Sold Out Soul
Chapitre 4 : POURSUIVRE ET ECHAPPER
4209 mots, Catégorie: T
Dernière mise à jour 08/03/2026 18:10
La DB10 dépassa à vive allure l’entrée de l’ambassade, tandis que la majestueuse double porte poursuivait son ouverture dans une extrême lenteur. L’espace devint enfin suffisant pour le passage du van de l’équipe de sécurité, qui s’engouffra dans la rue dans un crissement de pneus, mais déjà loin derrière Bond.
Sur l’écran, James avait la confirmation que son drone avait bien pris en chasse l’autre objet volant, et leurs positions convergeaient vers le cercle qui situait approximativement la source d’émission.
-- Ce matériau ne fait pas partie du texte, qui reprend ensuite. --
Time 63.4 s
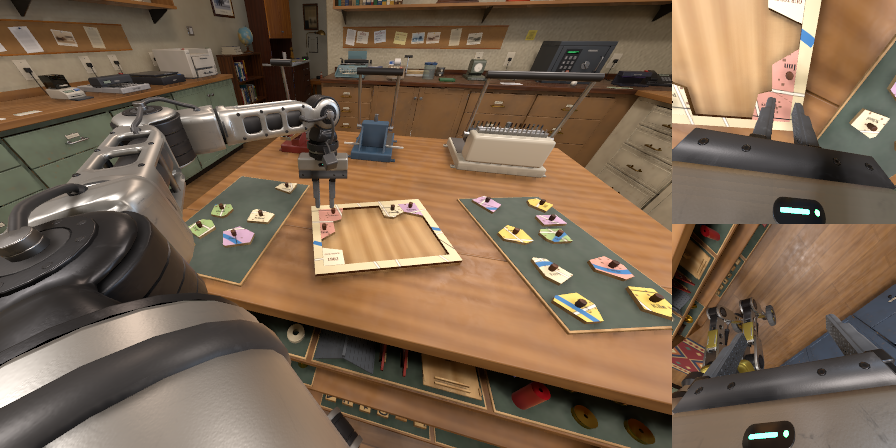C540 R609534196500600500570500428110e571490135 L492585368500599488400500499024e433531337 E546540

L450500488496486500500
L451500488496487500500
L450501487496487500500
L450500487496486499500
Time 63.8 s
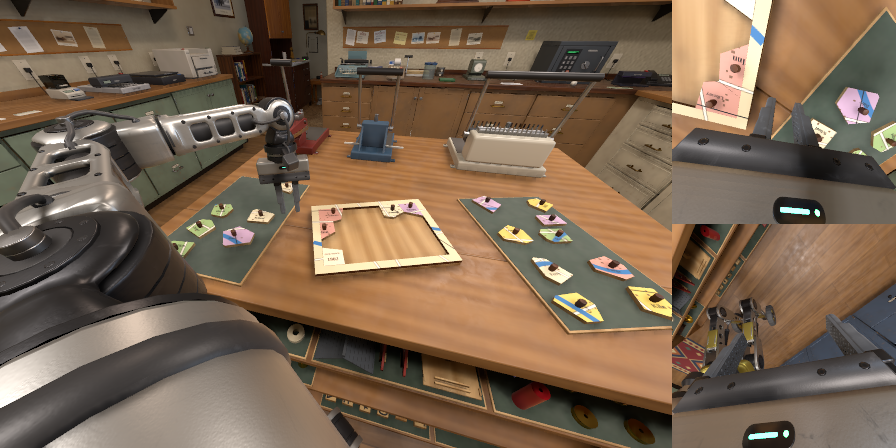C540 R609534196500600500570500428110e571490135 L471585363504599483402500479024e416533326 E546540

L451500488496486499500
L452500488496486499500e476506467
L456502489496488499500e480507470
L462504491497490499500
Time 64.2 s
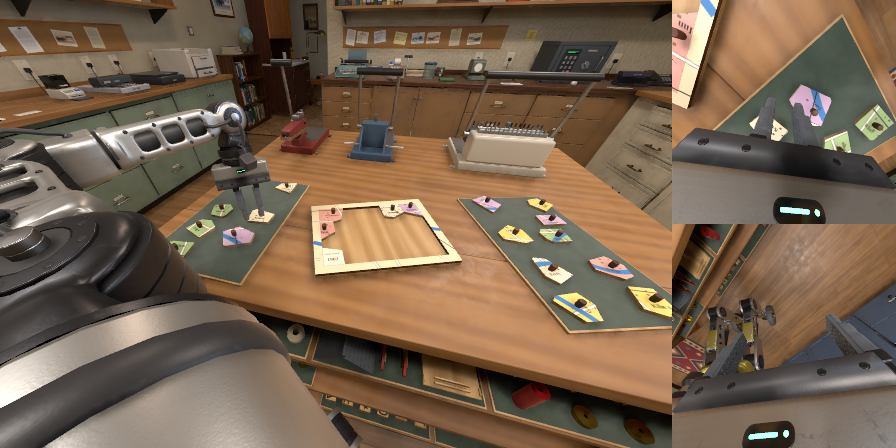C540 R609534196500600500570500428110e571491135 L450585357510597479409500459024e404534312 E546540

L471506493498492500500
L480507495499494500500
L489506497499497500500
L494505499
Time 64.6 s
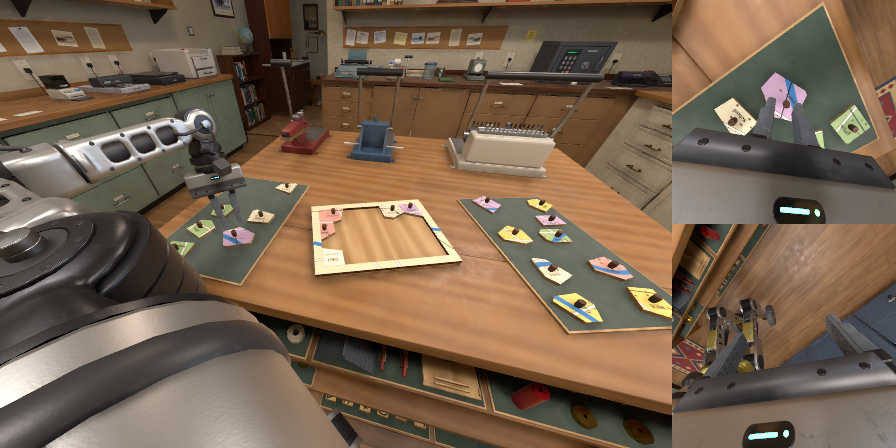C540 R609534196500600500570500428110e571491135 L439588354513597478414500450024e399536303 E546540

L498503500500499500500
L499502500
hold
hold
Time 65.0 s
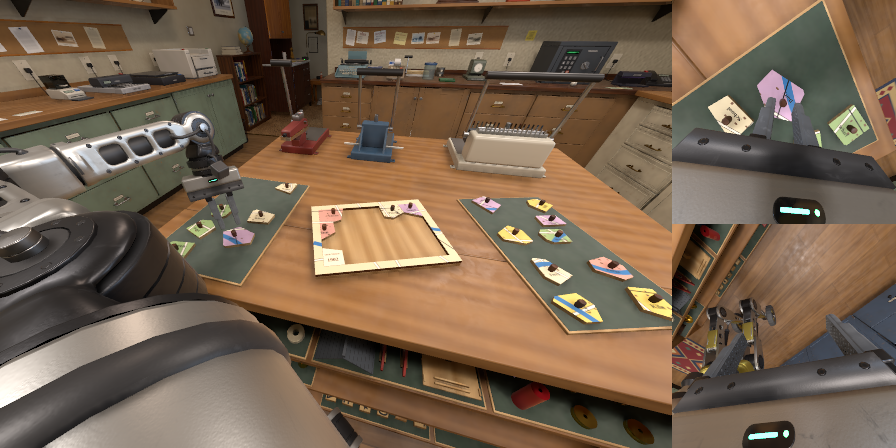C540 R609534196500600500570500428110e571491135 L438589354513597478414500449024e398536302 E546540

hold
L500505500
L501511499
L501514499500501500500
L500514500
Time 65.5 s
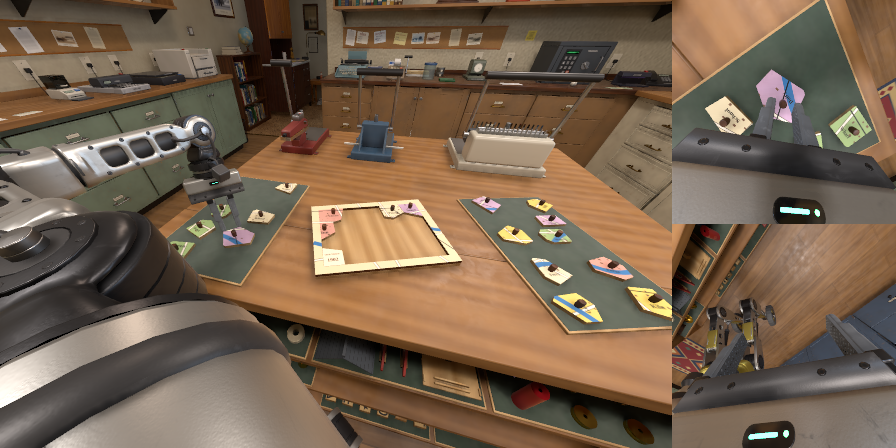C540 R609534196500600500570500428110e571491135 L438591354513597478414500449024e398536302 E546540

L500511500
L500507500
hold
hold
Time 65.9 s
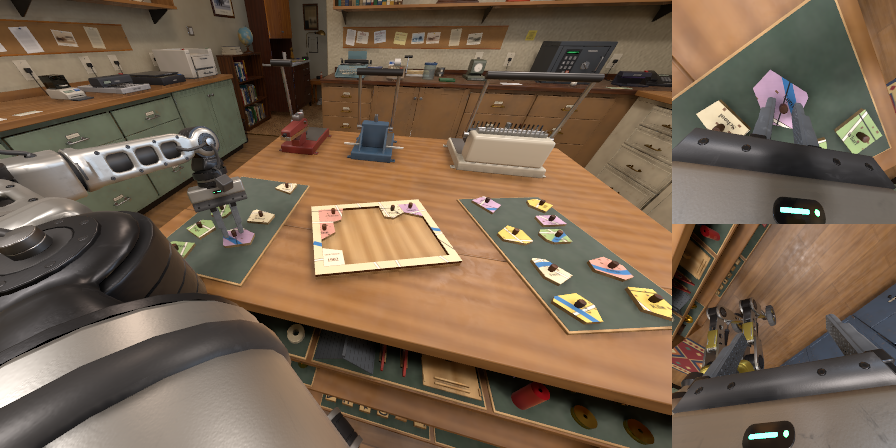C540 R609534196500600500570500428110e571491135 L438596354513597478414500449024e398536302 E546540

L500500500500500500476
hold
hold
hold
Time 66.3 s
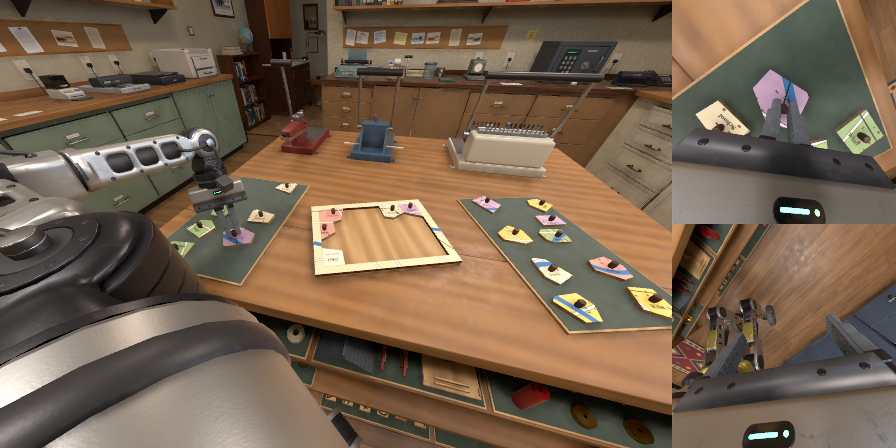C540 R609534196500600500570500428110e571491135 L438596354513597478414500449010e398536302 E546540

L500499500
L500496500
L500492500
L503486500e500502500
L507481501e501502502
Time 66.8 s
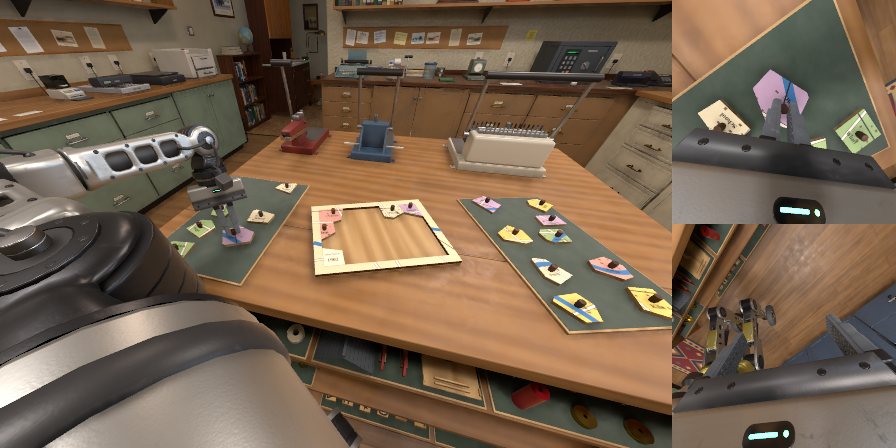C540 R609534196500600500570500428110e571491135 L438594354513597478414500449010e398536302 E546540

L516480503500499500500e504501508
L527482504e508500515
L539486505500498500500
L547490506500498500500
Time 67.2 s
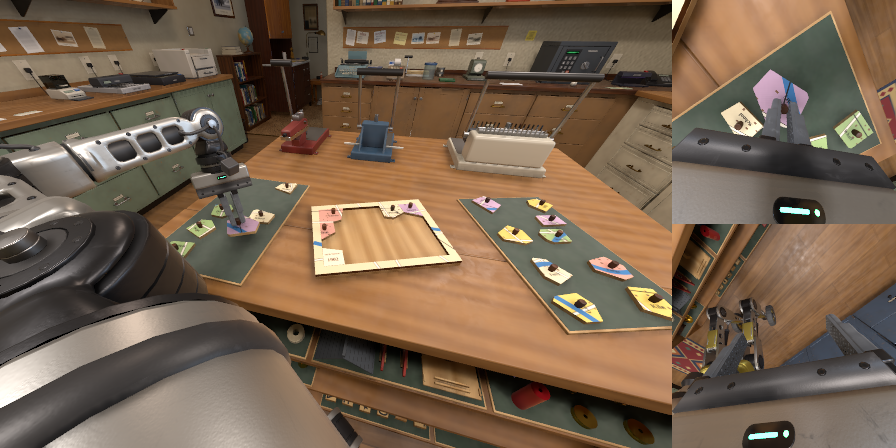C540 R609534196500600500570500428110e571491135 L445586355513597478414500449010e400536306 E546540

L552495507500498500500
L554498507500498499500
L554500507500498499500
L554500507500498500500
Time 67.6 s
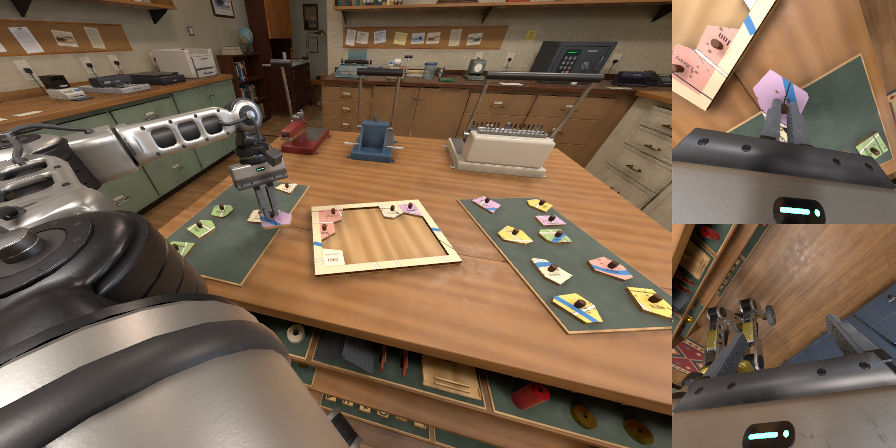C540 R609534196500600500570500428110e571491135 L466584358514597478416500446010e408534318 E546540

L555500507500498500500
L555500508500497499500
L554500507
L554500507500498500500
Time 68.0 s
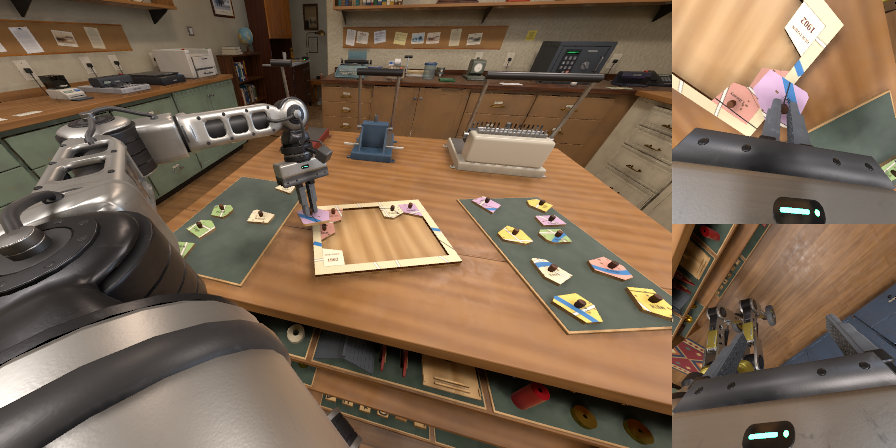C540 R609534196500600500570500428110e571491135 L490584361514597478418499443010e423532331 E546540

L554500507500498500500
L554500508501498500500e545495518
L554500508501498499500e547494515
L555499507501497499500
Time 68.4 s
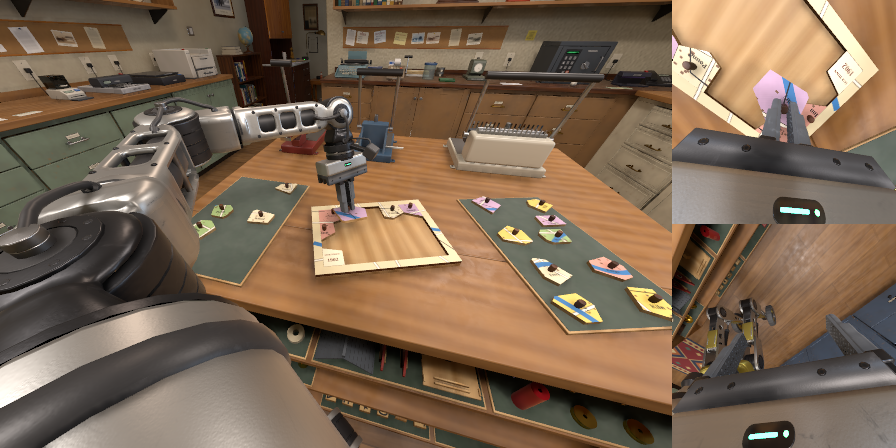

James tourna dans la première rue à gauche, réduisit sa vitesse et commença à scruter les environs à la recherche du moindre indice. Une antenne inhabituelle sur un véhicule ? Ou bien quelqu’un assis à une terrasse devant un ordinateur ? Ou que sais-je encore… L’identification ne s’annonçait pas simple.
Il jeta un coup d’œil dans son rétroviseur central et aperçut un van noir s’engouffrer lui aussi dans la rue et réduire sa vitesse. Au même instant, un pictogramme rectangulaire clignotant et un message apparurent sur l’écran : Low Battery.
— Je rêve ! ronchonna Bond.
Le drone du MI6 était certes un bijou de technologie, mais le département Q n’avait pas encore pu résoudre le problème de son autonomie.
L’objet allait abandonner sa poursuite pour retourner vers sa base sur le toit de l’Aston Martin, afin de reprendre de l’énergie.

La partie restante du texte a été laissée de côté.